Everyone chooses that moment to tense in the kitchen, as if my assertion is crude. Zeke easily waves away my remark. “As if that makes her entitled to being called a mother when she had no hand in raising the children. They have nothing to do with her and vice versa. She only calls upon them when she needs to threaten someone to do her bidding.”
He’s speaking as if the twin boys Sereia gave birth to are still alive when I know one is dead. Franklin’s warning lulls in the back of my mind about the son left alive with only a piece of his soul, but his heart missing. “But the Lord of Monsters is dead.”

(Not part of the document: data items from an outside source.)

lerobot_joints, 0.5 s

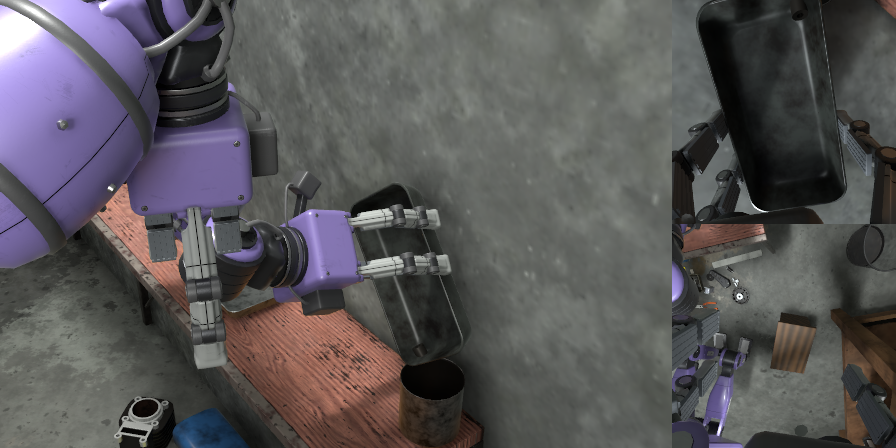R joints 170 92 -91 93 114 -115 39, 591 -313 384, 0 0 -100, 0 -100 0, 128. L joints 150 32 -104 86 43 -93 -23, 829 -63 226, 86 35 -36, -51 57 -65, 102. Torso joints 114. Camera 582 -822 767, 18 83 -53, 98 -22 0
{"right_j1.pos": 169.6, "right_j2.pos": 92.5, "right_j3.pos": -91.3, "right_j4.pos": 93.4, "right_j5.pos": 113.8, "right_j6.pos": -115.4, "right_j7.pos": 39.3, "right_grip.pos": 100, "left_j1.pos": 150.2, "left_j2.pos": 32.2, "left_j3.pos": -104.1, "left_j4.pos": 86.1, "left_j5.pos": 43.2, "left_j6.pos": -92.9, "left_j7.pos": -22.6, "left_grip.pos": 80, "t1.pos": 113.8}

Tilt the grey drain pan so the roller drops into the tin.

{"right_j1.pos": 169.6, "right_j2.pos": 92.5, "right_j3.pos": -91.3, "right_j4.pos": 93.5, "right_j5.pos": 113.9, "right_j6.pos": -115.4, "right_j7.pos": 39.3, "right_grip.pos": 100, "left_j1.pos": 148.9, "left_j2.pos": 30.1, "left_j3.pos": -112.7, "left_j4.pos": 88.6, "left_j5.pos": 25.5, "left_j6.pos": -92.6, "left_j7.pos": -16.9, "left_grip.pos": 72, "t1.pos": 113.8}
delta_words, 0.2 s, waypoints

“Is anything ever really dead when you have the Cliff of Embers at your disposal?” Zeke hums, a cruel smile tilting the corner of his lips. “Maybe on your side of the sea those that die stay dead, but over here? Monsters come in various forms. Not all are creatures that prowl in the night. Some are far sinister. Darker than anything your mind can conjure.”
“Stop trying to scare her,” Alyvia admonishes.

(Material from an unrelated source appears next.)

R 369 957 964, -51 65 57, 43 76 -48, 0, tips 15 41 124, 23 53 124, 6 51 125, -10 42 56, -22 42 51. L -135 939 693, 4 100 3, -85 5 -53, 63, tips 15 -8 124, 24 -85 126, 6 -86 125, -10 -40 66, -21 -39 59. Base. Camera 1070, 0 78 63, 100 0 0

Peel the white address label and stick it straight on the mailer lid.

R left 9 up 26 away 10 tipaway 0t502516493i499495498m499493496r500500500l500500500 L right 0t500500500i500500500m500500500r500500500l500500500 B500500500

Zeke turns his head and glares, though Alyvia doesn’t seem to be scared of him. “She’s immortal, from the wrong side of the sea. The only thing she seeks is to die, correct? Why else would she come all this way? Char found her anger to be of interest because not many people are ready to die yet she tried to complete an impossible task.” He whips his head back in my direction. “Whoever turned you into this clearly forgot about the willpower that lingers long after the soul is removed. It kills your ability to die with your original state, but does not dismiss who the person is.”
A scoff leaves me. Zeke must have few interactions with immortals if he truly believes that nonsense. Every fiber that bound our mortal soul to us is severed, creating a divide. It’s like knowing what an emotion is because it was felt and suddenly being dull to it. While I can still experience emotions, just like my anger at him right now, it’s not the same as it was before. Without having gone through the process of losing his soul, Zeke has no idea what it’s like to be an immortal.
“You don’t agree?” he taunts.
Does he want to pick a fight right now? Is this why everyone thinks he’s a dick? “Lose your soul then come tell me how it works.”
A collective intake of breath can be heard from the kitchen staff. Zeke merely shakes his head with a bored expression. “Maybe one day I will.” He tilts his head. “Then again, if I’m able to tell you, wouldn’t you have to be alive to do so? For someone wanting to die, maybe don’t promote challenges you have no wish to keep up with.”
My back teeth clench once again. The air seems to vibrate in the room, rattling everything right as the awful taste of ash floods my mouth again. Fuck. The weight of my blade I left at the door suddenly descends in my hand; a horrible screeching noise as the blade drags against the tile at my feet.